Cell membranes are another potential PDI target whose photoinduced alterations could cause cell death. Our results show that leakage of metabolites out of the cells is an early event when cells were illuminated in the presence of the amphiphilic ZnTnHex-2-PyP. No such an effect was observed during phototreatment with the hydrophilic ZnTM-2-PyP, which accumulates to about 10-fold lower level in E. coli than ZnTnHex-2-PyP (Thomas et al. 2015). Due to its higher lipophilicity (Thomas et al. 2015), the hexyl derivative would accumulate to much higher levels in membranes than the hydrophilic ZnTM-2-PyP (Kos et al. 2009), which explains its high efficiency in causing membrane damage upon illumination.

In addition to impairment of membrane barrier functions that can be attributed to disruption of the lipid bilayer, membrane-bound proteins were also oxidatively damaged. A consequence is inactivation of respiratory complexes, which in turn leads to inability to aerobically generate ATP. Combined with leakage of metabolites out of the cells, and inactivation of cytosolic enzymes, this leads to a drastic depletion of ATP. Our data show that cytosolic enzymes are among the primary PDI targets. Their photoinactivation, which occurs at the early stages of illumination, deprives bacteria of energy and reducing equivalents (NADH, NADPH), which in turn compromises cellular defenses against oxidants. Since proteins are abundant, and some amino acid residues react with high rate constants with 1O2 (Benov 2015; Benov et al. 2012), structural and catalytic proteins should be considered as key PDI targets, whose oxidative damage is among the main reasons for PDI-induced microbial inactivation.

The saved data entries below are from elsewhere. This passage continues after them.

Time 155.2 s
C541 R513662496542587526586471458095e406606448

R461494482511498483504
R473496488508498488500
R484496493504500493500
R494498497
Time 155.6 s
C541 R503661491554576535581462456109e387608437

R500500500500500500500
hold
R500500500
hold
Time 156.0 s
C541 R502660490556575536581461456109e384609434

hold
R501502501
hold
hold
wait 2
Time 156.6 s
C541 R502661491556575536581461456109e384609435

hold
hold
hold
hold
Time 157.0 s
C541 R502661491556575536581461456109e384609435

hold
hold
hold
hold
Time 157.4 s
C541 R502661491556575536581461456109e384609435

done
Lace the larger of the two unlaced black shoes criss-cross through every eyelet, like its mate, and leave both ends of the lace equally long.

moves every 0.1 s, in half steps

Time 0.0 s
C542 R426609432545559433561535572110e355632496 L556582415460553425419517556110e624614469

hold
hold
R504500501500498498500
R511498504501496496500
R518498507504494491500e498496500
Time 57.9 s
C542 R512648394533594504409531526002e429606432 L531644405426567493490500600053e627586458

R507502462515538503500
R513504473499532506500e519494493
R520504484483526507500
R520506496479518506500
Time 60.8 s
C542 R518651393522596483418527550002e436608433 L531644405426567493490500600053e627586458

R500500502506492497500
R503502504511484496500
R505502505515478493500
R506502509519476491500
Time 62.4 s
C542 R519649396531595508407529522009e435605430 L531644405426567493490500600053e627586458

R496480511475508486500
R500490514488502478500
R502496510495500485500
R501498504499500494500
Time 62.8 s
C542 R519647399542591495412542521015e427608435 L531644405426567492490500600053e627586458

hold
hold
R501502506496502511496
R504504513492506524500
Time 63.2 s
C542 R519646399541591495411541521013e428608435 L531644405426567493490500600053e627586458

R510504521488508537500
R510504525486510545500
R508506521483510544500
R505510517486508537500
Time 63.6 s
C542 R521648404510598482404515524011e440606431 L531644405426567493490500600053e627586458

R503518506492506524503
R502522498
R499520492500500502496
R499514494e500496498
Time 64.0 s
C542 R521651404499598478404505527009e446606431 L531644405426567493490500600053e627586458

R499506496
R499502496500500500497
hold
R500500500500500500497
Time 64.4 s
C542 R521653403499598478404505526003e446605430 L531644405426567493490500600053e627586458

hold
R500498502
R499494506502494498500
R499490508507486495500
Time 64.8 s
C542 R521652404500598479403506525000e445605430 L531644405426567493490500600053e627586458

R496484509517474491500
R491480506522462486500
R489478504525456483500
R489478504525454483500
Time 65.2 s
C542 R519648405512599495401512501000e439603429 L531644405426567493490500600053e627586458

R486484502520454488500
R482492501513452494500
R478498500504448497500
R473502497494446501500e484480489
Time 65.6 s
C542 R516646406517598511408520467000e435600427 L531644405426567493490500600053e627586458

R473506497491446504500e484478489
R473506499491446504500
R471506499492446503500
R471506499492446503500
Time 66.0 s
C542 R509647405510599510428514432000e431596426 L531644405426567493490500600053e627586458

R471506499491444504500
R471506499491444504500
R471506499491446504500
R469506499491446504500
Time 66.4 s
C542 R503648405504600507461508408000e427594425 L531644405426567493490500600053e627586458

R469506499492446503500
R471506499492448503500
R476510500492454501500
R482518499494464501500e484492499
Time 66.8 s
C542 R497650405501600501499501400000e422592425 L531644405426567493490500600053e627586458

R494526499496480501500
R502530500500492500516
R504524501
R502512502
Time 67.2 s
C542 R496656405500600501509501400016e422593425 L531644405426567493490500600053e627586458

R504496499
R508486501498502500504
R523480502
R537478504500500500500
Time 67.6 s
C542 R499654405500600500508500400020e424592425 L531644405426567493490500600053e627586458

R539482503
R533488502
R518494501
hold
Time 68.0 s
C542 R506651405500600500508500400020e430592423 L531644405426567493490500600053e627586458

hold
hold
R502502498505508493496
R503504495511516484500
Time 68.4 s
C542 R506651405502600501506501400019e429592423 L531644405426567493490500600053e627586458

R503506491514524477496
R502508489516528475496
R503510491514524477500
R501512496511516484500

A comparison of the two structural analogs used in this study indicates that in order to be photoefficient at low concentrations, a PS must penetrate bacterial cells. Using a metal-free para analog of ZnTM-2-PyP, 5,10,15,20-tetrakis(1-methylpyridinium-4-yl)porphyrin (TMPyP), Preuß and coworkers determined that E. coli can be photoinactivated without intracellular uptake of the PS (Preuß et al. 2012). A reason is probably the ability of 1O2 to cross E. coli cell wall (Ragas et al. 2013) and penetration of the PS inside the cell as a result of photoinduced membrane disruption. Singlet oxygen generated outside the cell, however, has much greater chances to be quenched by organic molecules or water in the environment, which decreases the efficiency of the treatment. This can eventually be compensated by increasing the concentration of the PS, which initially bound to the outer surface of the cell, can subsequently enter as a result of cellular photodamage. Amphiphilic cationic PSs, in contrast to their hydrophilic analogs, disperse in the plasma membrane and penetrate into the cell. As a consequence, 1O2 is generated in close proximity to critical targets (membrane lipid and protein complexes, cytosolic enzymes, etc.) whose damage compromises cell integrity and metabolism, ultimately causing cell death.

In conclusion, this study shows that a PS which induces loss of plasma membrane integrity and disruption of cell metabolism can act as a highly efficient bactericidal agent when illuminated by conventional and widely available light sources (fluorescent tube lights), which makes it suitable for disinfection of surfaces and waste treatment. Such a PS would be also suitable for treatment of localized infections. Application of low concentrations of a PS that is rapidly taken up by microbes, followed shortly by illumination, is a promising strategy for preventing host tissue damage and increasing the selectivity of the photodynamic treatment (Sharma et al. 2011). The action of such PSs is not limited to a single target as is in the case of most antibiotics (Hogan and Kolter 2002; Liu and Imlay 2013), which makes cell repair and survival unlikely, and the probability for development of resistance, extremely low.